Exhausto y aliviado, Raistlin se dejó caer en el taburete. Lamentaba haberse quedado sin la daga, que de verdad significaba mucho para él, pero el sacrificio merecía la pena. El brillo más intenso que desprendía la daga había evitado que el sivak se fijara en el tenue resplandor verdoso que salía de la bolsa.

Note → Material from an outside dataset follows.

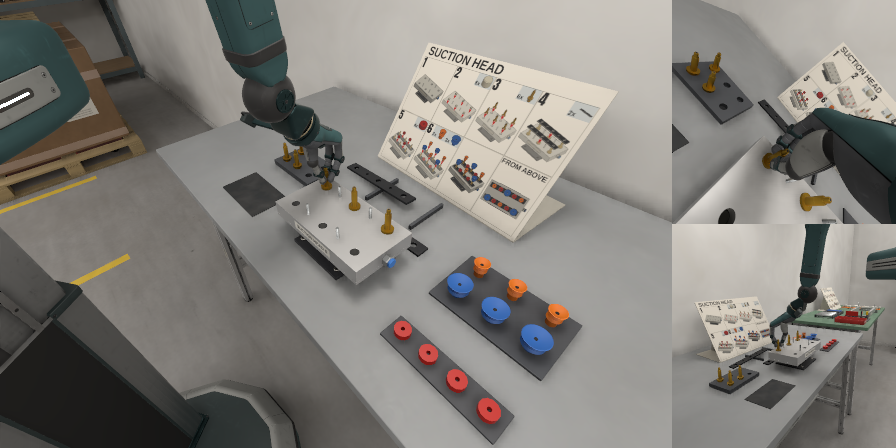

Fuera de la biblioteca, los tres viejos se lamentaban por los destrozos y amenazaban con quejarse ante el Señor de la Noche. Pero ninguno se presentaba voluntario para presentar la queja, y acabaron decidiendo que delegarían en Iolanthe para que se encargara de sus protestas. Una vez tomada la decisión, todos se pusieron de acuerdo en que lo mejor era beber algo que les calmara los nervios. Nariz Torcida pasó por delante de la puerta de la biblioteca de camino al tonel donde guardaban la cerveza y reprendió a Raistlin por estar allí sentado. Ya debería haber empezado a limpiar el desastre de la cocina.

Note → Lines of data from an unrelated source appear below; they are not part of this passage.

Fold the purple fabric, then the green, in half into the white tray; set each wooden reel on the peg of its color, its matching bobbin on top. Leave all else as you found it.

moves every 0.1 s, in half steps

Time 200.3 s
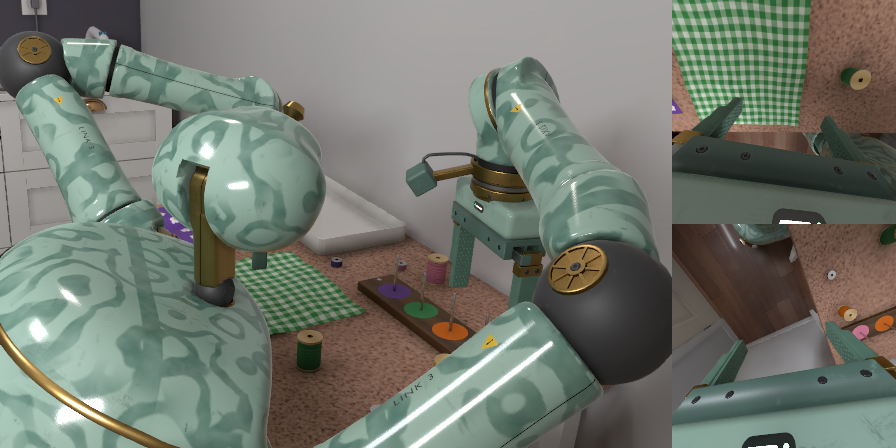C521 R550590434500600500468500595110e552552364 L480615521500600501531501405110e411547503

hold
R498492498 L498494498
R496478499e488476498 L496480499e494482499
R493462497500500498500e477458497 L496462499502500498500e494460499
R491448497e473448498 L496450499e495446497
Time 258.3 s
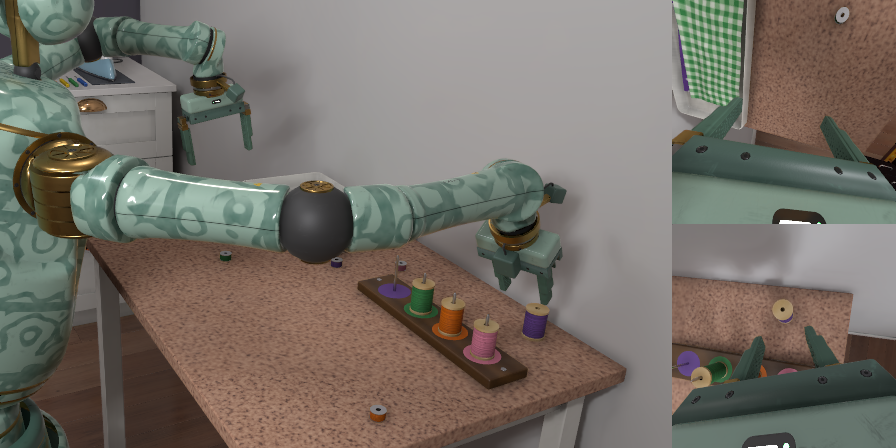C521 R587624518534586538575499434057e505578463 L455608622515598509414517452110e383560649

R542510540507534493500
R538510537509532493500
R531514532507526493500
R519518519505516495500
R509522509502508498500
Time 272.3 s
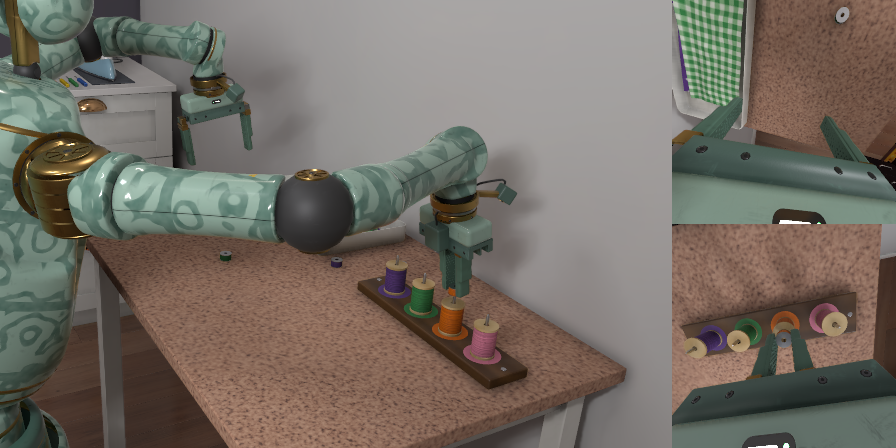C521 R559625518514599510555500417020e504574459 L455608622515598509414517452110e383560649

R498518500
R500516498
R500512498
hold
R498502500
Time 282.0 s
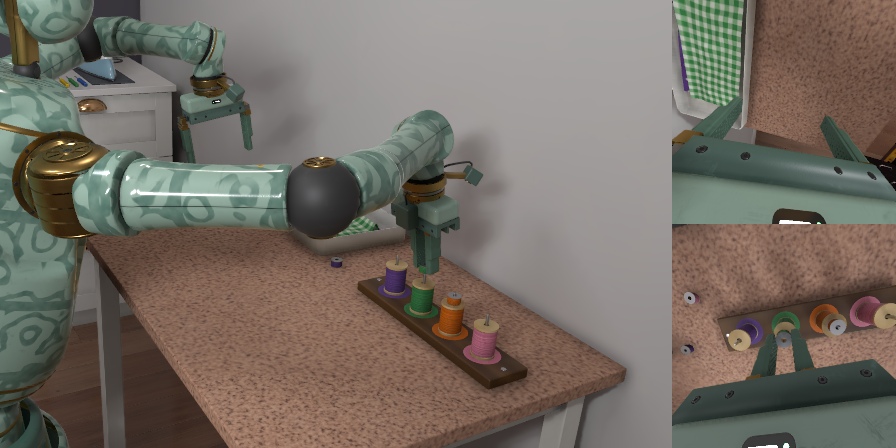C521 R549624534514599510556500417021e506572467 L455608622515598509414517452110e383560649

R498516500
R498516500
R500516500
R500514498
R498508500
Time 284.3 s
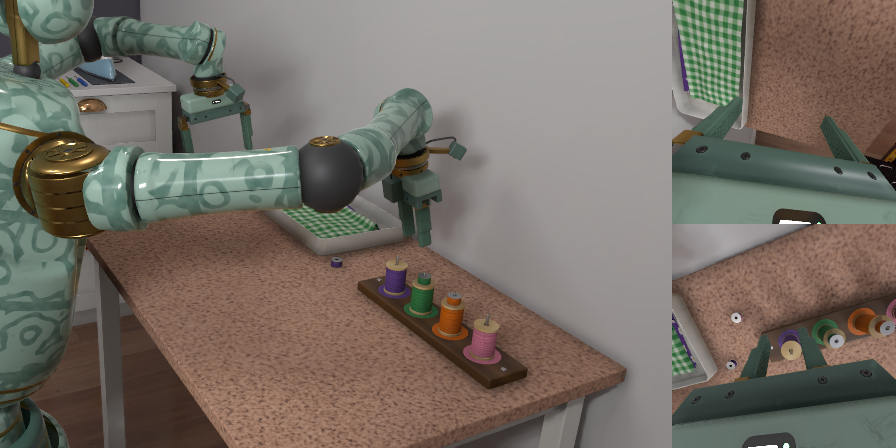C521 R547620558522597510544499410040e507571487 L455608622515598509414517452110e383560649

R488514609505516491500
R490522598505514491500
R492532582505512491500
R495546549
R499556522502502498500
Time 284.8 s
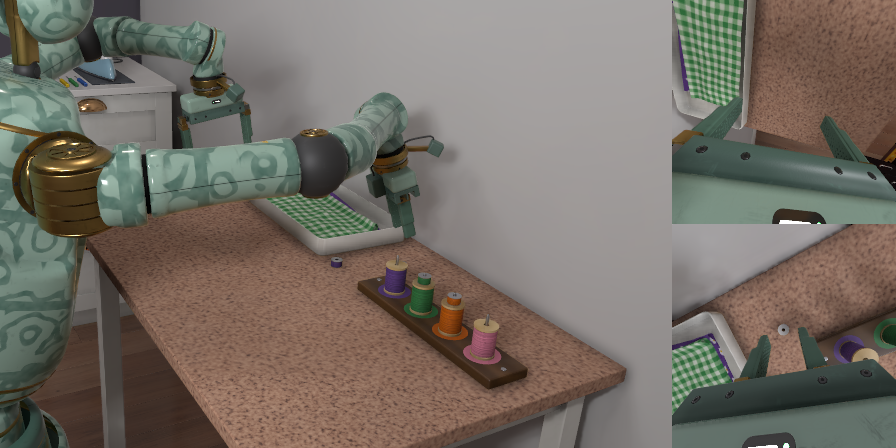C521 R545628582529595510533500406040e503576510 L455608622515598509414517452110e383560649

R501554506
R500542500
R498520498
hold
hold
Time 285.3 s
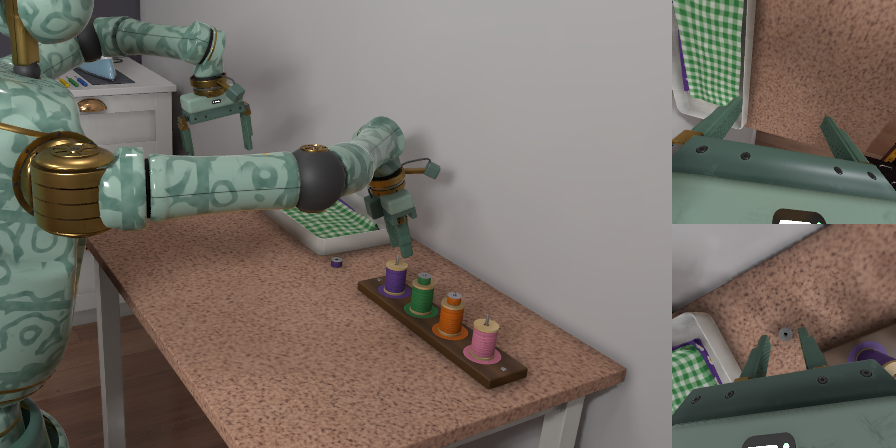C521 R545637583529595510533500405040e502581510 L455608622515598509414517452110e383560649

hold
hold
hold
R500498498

Raistlin no le hizo caso. Se quedó sentado en su taburete, rodeado de libros de hechizos para niños y pergaminos con la mitad de las palabras mal escritas y de tratados banales sobre loros. La certeza de que la Reina Oscura, la diosa más peligrosa y poderosa entre todos los dioses, lo buscaba a él y al Orbe de los Dragones lo había dejado paralizado. Sólo era cuestión de tiempo que diera con los dos.